The DORA metrics work for data teams. Most data teams aren’t measuring them.

DORA (DevOps Research and Assessment) gave software engineering four metrics that correlated with team performance across thousands of orgs. Deployment frequency. Lead time for changes. Change failure rate. Mean time to recovery.

The same logic applies to data pipelines. A pipeline change is a deployment. A bad model push is a failed change. A broken nightly run takes time to recover.

Here’s how I translate them for data:

  • Deployment frequency: how often do new dbt models, schema changes, or pipeline updates ship to production?
  • Lead time for changes: from “code committed” to “running in prod” for a typical data PR
  • Change failure rate: percentage of deploys that cause an incident or require a rollback
  • MTTR: when a pipeline breaks, how long until data is flowing correctly again?

The baseline I see at most scaleups: 1-2 deploys per week, 3-5 day lead time, 15-20% change failure rate, MTTR measured in days.
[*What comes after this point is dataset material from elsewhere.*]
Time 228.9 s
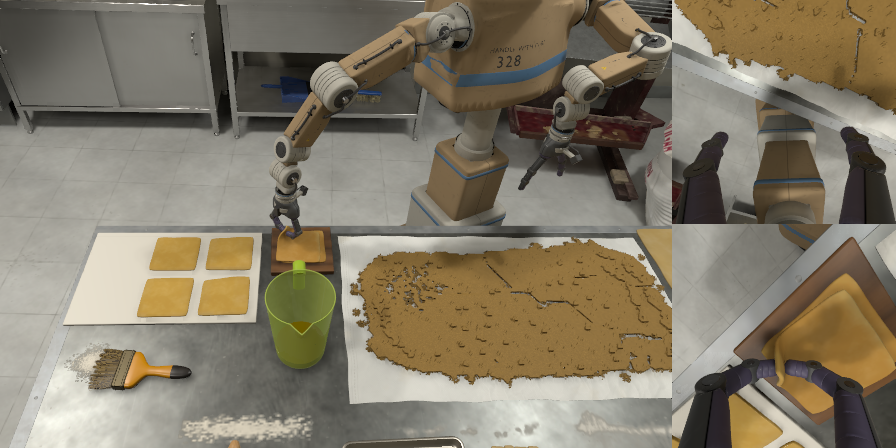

That’s “low performer” territory in the DORA report.

Elite data teams I’ve worked with hit: multiple deploys per day, sub-day lead time, sub-10% failure rate, MTTR in hours.

Two things gate the jump:

  1. CI for data (schema tests, dbt tests, data contract checks). Without this, every deploy is a coin flip.
  2. Observability that catches problems before users do. Without this, MTTR includes the hours between “broken” and “noticed.”

If you’re starting, measure MTTR first. The conversations that surface around recovery time tell you most of what you need.

Of the four DORA metrics, which one would your team guess wrong about if I asked today?